This was my ARENA 7.0 capstone project, done in collaboration with Marta Emili García Segura and with very helpful feedback from Xavier Poncini at Simplex. We replicated and extended Shai et al. (2024), which asks whether transformer language models encode belief states in their residual stream, that is, probability distributions over the hidden states of whatever process generated the input.
To test this, we trained a small transformer on sequences sampled from a Hidden Markov Model called Mess3 that exhibits a particularly funky, fractal belief geometry. At each position in a sequence, there is an optimal Bayesian posterior over which hidden state you are most likely in given everything you have seen so far. These belief states trace out a self-similar fractal geometry in the probability simplex as more tokens are observed. The question is whether this geometry shows up in the transformer's internals. We trained a linear probe on the residual stream activations and found that it recovers the fractal simplex structure with high fidelity, which is consistent with the original paper.

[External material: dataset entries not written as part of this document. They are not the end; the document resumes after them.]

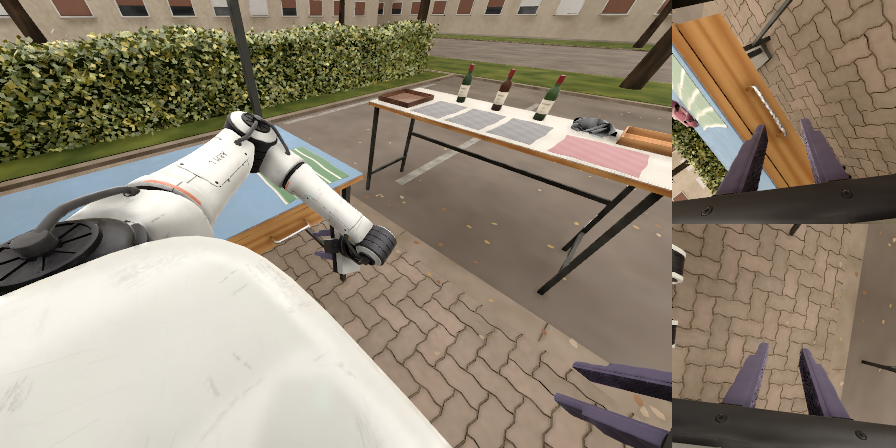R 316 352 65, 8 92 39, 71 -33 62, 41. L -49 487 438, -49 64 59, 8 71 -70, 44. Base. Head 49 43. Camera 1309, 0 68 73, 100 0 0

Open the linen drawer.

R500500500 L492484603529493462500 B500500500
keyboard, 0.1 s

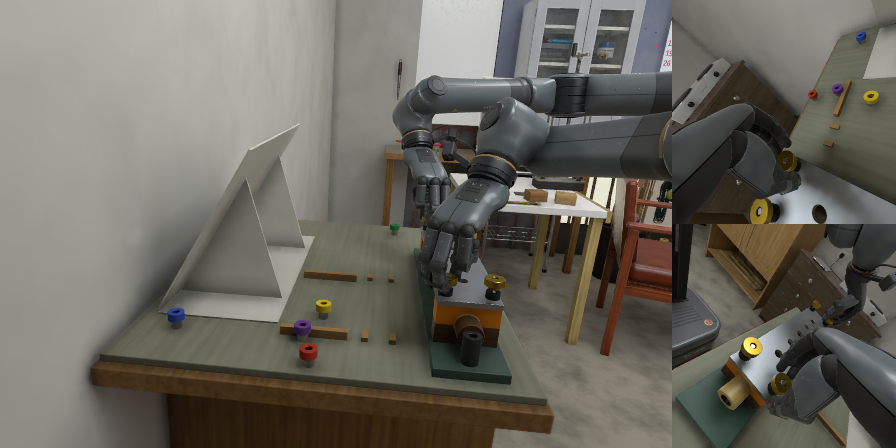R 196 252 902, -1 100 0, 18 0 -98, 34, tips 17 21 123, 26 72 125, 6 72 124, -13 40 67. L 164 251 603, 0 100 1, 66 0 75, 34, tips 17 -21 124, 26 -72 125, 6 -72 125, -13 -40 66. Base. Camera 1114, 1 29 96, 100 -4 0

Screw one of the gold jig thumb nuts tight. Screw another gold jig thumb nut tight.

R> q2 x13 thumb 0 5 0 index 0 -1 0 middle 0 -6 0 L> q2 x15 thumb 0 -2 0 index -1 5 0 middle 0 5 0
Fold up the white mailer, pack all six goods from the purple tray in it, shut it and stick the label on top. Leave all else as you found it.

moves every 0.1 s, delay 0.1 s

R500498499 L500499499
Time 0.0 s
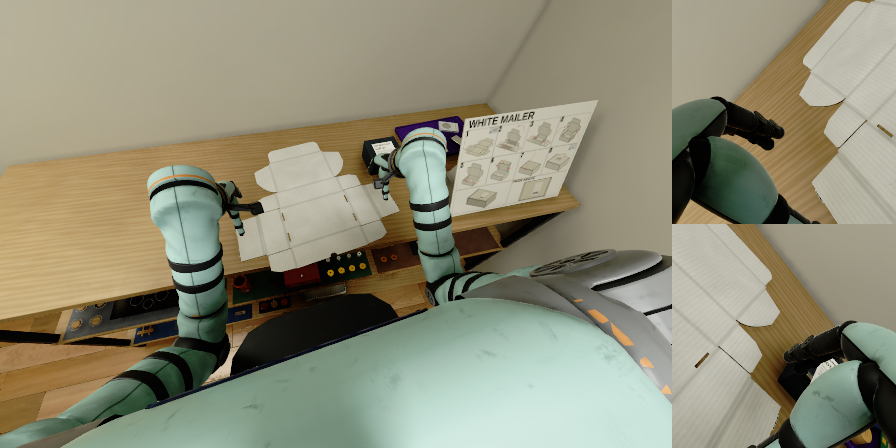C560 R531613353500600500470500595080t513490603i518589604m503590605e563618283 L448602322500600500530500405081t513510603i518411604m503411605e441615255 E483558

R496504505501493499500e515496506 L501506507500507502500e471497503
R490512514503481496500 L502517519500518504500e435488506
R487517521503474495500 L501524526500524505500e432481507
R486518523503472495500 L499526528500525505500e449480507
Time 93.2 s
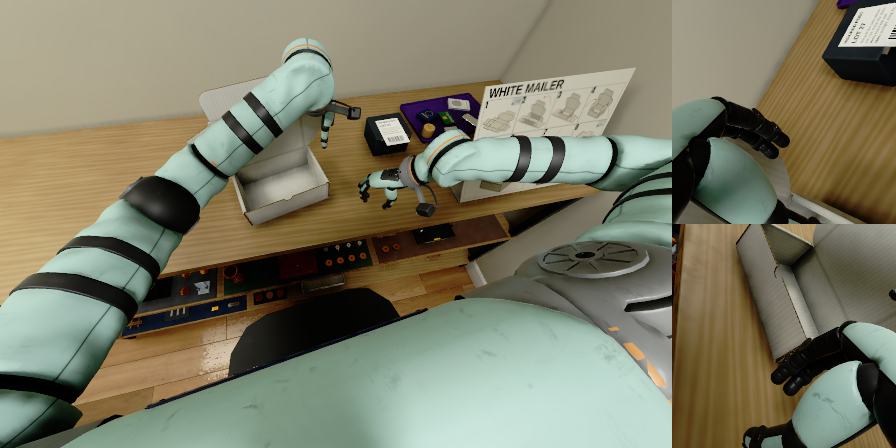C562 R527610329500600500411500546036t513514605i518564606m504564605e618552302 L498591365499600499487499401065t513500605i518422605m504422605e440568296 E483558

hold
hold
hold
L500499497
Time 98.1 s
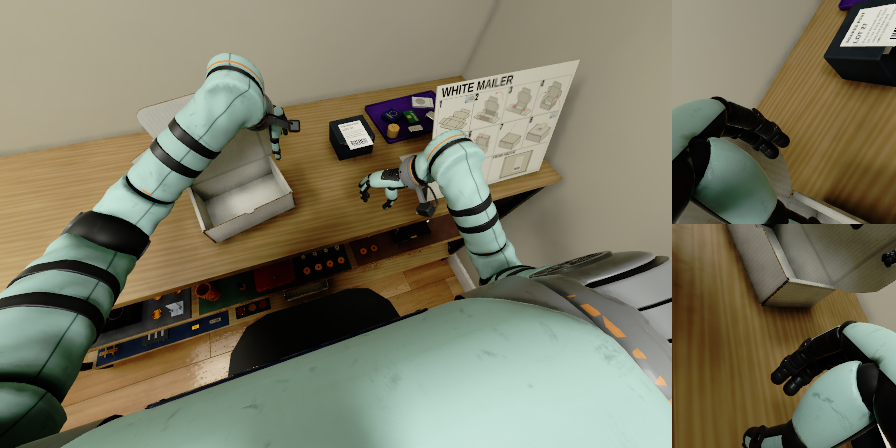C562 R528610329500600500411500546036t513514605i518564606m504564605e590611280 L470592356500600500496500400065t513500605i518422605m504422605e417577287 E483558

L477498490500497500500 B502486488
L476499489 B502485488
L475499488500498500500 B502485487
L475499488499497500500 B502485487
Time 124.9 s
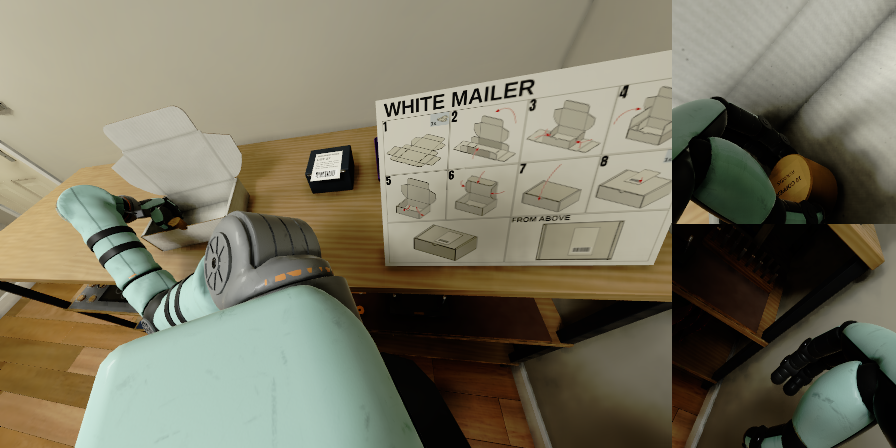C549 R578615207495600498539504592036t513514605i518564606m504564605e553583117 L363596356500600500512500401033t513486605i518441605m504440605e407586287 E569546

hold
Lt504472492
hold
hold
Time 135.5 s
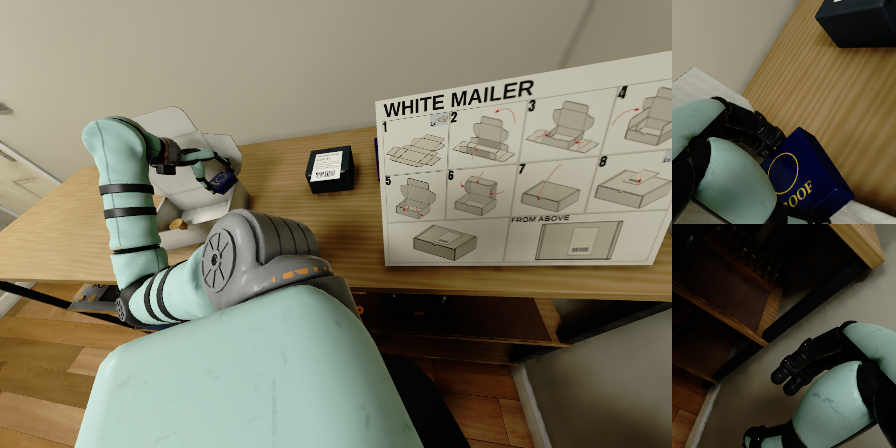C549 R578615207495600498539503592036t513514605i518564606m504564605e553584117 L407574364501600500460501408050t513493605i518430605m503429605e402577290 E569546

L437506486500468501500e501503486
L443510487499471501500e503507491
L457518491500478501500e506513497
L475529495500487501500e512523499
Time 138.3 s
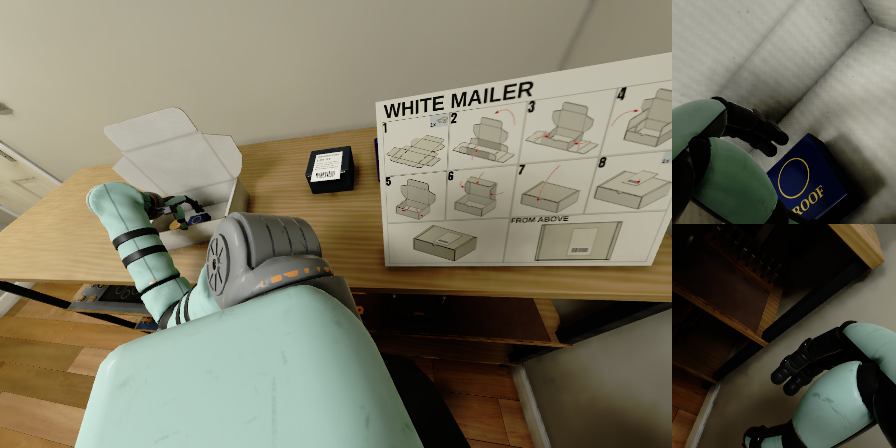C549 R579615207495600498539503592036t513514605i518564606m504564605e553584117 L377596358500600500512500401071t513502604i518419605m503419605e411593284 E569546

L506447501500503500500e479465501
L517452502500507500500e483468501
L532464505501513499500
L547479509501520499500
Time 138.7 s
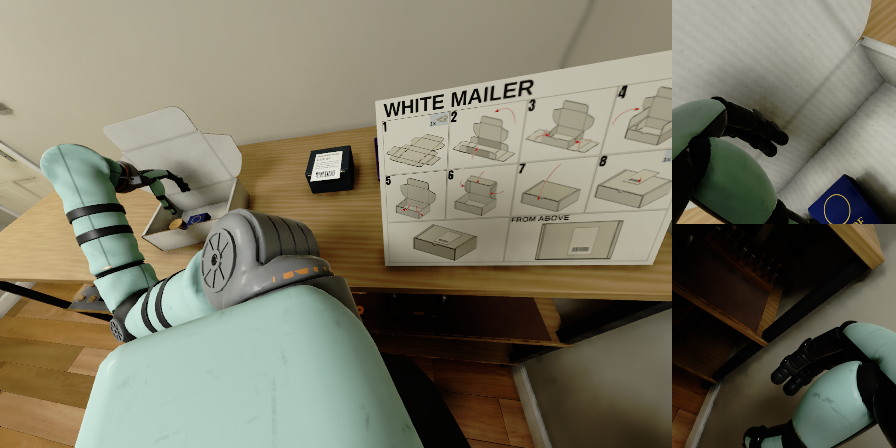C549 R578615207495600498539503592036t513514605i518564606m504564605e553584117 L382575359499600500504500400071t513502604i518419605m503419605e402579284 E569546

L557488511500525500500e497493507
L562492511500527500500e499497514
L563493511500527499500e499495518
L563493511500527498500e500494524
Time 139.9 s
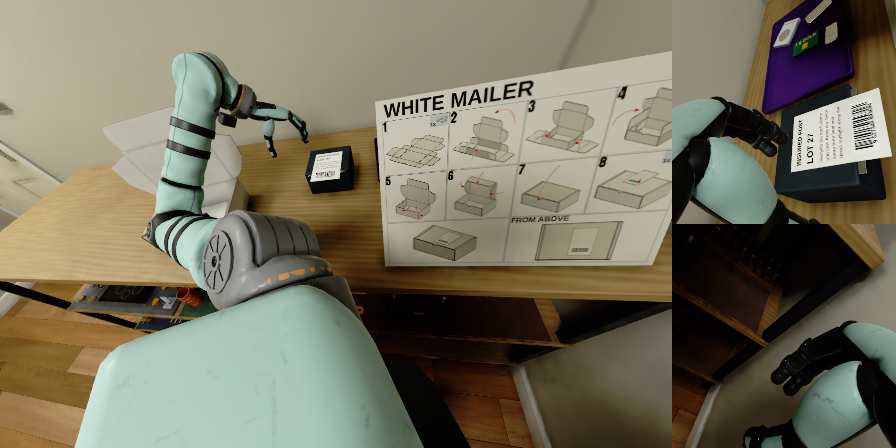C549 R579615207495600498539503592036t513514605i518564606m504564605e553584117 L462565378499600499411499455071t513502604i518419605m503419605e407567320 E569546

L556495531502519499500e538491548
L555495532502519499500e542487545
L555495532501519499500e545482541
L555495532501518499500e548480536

The more interesting part was the extension. A linear probe only shows correlation, not causation. To test whether the encoded belief geometry is actually being used for prediction, we trained an autoencoder to learn an invertible mapping between the residual stream and belief space, then used it to inject counterfactual beliefs directly into the model's activations mid-forward-pass. If you inject a belief corresponding to a different sequence context, the model's next-token predictions shift away from what is optimal for the original sequence and toward what is optimal for the counterfactual one. The crossover is clean and consistent across belief sources, which gives reasonable evidence that the representation is causally upstream of prediction and not just a passive byproduct.
Code, trained checkpoints, and full write-up are in the repository.